A feature selection2 process can be used to remove terms in the training documents that are statistically uncorrelated with the class labels. This will reduce the set of terms to be used in classification, thus improving both efficiency and accuracy.

After feature selection, which removes non feature terms, the resulting “cleansed” training documents can be used for effective classification. Bayesian classification is one of several popular techniques that can be used for effective document classification. Since document classification can be viewed as the calculation of the statistical distribution of documents in specific classes, a Bayesian classifier first trains the model by calculating a generative document distribution P(djc) to each class c of document d and then tests which class is most likely to generate the test document. Since both methods handle high-dimensional data sets, they can be used for effective document classification. Other classification methods have also been used in documentation classification. For example, if we represent classes by numbers and construct a direct mapping function from term space to the class variable, support vector machines can be used to perform effective classification since they work well in high-dimensional space. The least-square linear regression method is also used as a method for discriminative classification.

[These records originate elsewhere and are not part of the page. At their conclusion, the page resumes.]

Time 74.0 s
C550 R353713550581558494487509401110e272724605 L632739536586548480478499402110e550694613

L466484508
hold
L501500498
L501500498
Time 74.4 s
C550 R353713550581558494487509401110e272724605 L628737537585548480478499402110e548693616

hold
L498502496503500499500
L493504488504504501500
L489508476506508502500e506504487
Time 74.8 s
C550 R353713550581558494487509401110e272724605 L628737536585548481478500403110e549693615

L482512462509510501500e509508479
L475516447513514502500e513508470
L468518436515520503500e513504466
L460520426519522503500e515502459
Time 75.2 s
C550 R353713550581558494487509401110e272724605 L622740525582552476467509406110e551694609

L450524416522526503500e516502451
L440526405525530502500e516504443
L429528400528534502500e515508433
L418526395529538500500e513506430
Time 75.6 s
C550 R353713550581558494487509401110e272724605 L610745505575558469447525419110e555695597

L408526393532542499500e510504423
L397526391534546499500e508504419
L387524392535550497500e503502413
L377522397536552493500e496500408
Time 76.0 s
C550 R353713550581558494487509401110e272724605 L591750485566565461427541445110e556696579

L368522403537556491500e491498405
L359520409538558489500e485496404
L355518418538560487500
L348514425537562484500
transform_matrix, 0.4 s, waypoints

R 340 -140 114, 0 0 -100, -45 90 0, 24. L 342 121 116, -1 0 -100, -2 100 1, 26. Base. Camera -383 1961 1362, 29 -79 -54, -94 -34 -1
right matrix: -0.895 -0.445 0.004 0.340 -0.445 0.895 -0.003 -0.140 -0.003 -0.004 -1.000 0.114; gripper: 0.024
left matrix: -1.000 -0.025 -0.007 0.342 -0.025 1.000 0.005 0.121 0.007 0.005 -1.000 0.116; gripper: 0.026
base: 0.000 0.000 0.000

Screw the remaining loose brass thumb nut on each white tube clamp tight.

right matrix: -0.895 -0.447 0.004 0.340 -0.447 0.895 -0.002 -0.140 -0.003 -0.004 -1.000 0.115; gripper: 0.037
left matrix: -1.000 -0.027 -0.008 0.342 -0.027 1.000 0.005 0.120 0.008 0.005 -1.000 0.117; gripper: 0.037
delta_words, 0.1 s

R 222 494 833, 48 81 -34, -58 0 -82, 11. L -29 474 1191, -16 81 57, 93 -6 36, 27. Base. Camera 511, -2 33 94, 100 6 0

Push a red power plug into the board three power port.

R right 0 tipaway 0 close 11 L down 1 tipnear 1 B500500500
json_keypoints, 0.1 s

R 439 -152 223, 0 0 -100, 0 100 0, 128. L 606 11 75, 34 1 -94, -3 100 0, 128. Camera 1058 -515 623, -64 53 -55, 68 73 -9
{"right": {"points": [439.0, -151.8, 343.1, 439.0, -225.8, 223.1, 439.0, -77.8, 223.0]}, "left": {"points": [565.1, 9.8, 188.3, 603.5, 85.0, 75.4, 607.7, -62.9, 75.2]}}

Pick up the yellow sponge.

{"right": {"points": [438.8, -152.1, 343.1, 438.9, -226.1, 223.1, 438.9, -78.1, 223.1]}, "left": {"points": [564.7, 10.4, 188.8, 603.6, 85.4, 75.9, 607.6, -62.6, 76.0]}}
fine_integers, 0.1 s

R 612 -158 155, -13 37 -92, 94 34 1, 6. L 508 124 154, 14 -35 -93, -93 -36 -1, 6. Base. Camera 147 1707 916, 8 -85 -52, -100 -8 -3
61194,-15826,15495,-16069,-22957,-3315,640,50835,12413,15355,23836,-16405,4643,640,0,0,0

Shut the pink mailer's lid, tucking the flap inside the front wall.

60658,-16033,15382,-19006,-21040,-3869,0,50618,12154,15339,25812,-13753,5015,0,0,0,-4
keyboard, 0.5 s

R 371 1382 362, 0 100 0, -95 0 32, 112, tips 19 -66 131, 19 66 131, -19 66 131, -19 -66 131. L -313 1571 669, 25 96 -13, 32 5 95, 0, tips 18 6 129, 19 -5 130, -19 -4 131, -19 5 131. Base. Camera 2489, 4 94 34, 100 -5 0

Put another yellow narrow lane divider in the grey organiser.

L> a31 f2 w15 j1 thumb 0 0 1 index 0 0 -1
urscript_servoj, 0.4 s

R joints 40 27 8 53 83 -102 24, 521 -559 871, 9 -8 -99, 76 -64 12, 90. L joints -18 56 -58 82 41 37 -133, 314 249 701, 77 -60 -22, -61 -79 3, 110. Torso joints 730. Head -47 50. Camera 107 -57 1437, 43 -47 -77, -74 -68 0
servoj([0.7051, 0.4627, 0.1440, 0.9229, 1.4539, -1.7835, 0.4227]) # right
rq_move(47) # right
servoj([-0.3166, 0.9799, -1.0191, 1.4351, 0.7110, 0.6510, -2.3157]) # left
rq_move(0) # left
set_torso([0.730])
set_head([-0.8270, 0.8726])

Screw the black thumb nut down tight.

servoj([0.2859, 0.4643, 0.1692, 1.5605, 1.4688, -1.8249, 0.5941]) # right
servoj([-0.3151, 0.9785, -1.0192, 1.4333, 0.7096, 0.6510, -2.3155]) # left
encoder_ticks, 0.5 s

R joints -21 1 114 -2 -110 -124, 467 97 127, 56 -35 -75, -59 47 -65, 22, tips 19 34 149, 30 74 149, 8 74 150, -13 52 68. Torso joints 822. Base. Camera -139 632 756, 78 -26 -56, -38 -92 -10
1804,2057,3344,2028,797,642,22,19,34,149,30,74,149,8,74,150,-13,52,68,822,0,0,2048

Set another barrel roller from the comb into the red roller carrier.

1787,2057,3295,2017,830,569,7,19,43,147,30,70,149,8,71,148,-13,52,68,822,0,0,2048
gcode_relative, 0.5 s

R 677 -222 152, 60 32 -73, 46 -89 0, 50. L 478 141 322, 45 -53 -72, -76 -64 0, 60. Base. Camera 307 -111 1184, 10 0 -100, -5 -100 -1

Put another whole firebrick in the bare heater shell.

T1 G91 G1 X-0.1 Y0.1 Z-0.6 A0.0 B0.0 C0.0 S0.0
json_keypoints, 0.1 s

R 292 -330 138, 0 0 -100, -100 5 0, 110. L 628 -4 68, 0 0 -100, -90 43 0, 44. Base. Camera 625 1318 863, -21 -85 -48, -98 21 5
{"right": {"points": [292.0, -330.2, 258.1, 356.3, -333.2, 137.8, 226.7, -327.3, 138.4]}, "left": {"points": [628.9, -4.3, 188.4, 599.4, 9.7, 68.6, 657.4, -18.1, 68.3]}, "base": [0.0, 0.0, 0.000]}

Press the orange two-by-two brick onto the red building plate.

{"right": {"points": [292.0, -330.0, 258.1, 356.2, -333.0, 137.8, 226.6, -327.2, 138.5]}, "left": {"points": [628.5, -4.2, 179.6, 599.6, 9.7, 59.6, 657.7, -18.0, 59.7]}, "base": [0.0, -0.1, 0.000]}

Finally, we introduce association-based classification, which classifies documents based on a set of associated, frequently occurring text patterns. Notice that very frequent terms are likely poor discriminators. Thus only those terms that are not very frequent and that have good discriminative power will be used in document classification. Such an association-based classification method proceeds as follows: First, keywords and terms can be extracted by information retrieval and simple association analysis techniques. Second, concept hierarchies of keywords and terms can be obtained using available term classes, such as Word Net, or relying on expert knowledge, or some keyword classification systems. Documents in the training set can also be classified into class hierarchies. A term association mining method can then be applied to discover sets of associated terms that can be used to maximally distinguish one class of documents from others. This derives a set of association rules associated with each document class. Such classification rules can be ordered based on their discriminative power and occurrence frequency, and used to classify new documents. Such kind of association-based document classifier has been proven effective.